Tawfik BOURGOU
UniversNews (TRIBUNE) – En deux phases et en deux accords séparés, l’Arabie Saoudite, moyennant finances, s’est mise sous le protectorat nucléaire et militaire du Pakistan. La monarchie wahhabite s’est tournée vers le Pakistan et non vers l’Egypte, pourtant géographiquement à proximité frontalière directe. C’est un début de réponse à la question posée dans le titre.
Sans être insultant envers quiconque, du point de vue des sciences militaires, les armées arabes sont dans l’incapacité de s’opposer à la moindre des menaces fussent-elles mineures, dans leurs environnements immédiats. Mais le bilan militaire à établir est lapidaire. L’armée syrienne a disparu, remplacée par une milice de terroristes djihadistes à la solde des Israéliens, l’armée irakienne est un ancien souvenir, elle avait choisi la fuite devant l’Etat islamique dont est issu Al Joulani. L’armée libanaise est anecdotique, celle de Libye n’existe que sur le papier. Le Soudan est aussi fragmenté que son armée.

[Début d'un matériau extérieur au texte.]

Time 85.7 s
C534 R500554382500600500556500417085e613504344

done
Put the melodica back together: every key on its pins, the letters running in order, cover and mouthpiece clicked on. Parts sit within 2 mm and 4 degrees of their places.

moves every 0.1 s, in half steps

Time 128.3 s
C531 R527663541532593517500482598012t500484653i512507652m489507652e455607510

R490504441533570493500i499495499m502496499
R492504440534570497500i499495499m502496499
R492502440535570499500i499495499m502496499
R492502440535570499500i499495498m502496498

Sur le papier, mais sur le papier seulement, les pays arabes paraissent surarmés, mais dans la réalité, aucune armée n’est une armée combattante dotée d’une vraie doctrine stratégique autonome de combat. Les monarchies du Golfe arabo-persique totalisent à elles seules 800 avions de combat et dépensent 120 milliards de dollars annuels pour leurs défenses pour une capacité militaire au combat équivalant à zéro. En un plus d’un mois et face à l’Iran doublement et massivement bombardé par la coalition israélo-américaine, certainement aidée en sous-main par les capacités logistiques de l’OTAN, probablement secondée par l’armée britannique, les pays arabes du Golfe ont brillé par une absence totale. Aucune présence, même pas symbolique. Une honte. Or, les armées de l’Arabie Saoudite, des Emirats, du Qatar, du Koweït comptent parmi les plus sophistiquées puisque dotées des aéronefs de supériorité aérienne face à l’Iran. Paradoxalement elles ont eu pour stratégie au mieux de faire dos rond, au pire celle de l’autruche en attendant l’aide du (faux) ami américain.
Diplomatiquement, c’est aussi une défaite cuisante pour les monarchies du Golfe, qui ne pèsent rien aux yeux des Etats-Unis, traitées en esclaves comme le montre la formule ordurière et impolie de Trump à l’endroit de Mohamed Ben Salmane. Malgré les milliards pompés par la famille de Trump et par les marchands de canons américains, les Etats-Unis n’ont tenu compte que de l’injonction de Netanyahou à aller faire la guerre contre l’Iran quitte à démolir pour des années les économies du Golfe. Ce n’est pas la dernière des humiliations, puisque les monarchies du Golfe ont été sommées de payer la guerre américaine contre l’Iran faite pour le compte d’Israel.
Toutes les guerres menées depuis le début de années 1960, contre et au sein du mone arabe montrent sans l’ombre d’un doute que les armées arabes ne sont en aucun cas des armées combattantes, elles sont quasi exclusivement des structures militaires organisées et structurées pour « l’ennemi intérieur » et servent quasi-exclusivement à peser sur le voisin, le frère arabe de l’est et/ou de l’ouest.
Les armées arabes interrogent quant à leurs doctrines, structures, missions, capacités, voire leur utilité, hormis celle symbolique bien sûr. Depuis 1990, deux armées supposées grandes et structurées ont disparu, démantelées ou dissoutes sans qu’elles n’aient pu mener le combat décisif pour leur survie, même en tant qu’armée secrète, en résistance et en sous-terrain. Hormis l’épisode de Falloujah, l’armée irakienne et son corps d’élite la fameuse garde républicaine s’est effondrée sans livrer le combat décisif pour Baghdad, l’armée de Bachar El Assad s’est évaporée face à la troupe djihadiste d’Al Joulani aidée il est vrai, par les services turcs, le Qatar, le Mossad et les Etats-Unis.
Au moment où le monde bascule vers un autre cycle avec la fin de celui de la globalisation supposée pacifique et heureuse (en réalité elle fut belliciste et dramatique), la question peut paraitre provocatrice et désobligeante, ce qu’elle n’est pas du tout. Au sens du cycle qui démarre et au sens des sciences militaires, mais aussi sur la base du bilan des soixante-cinq dernières années, ces armées n’ont aucune capacité, ni aucun intérêt militaire au sens des guerres stratégiques qui s’annoncent et ne procurent aucune parité stratégique avec aucune armée non-arabe du Golfe arabo-persique jusqu’à l’Atlantique.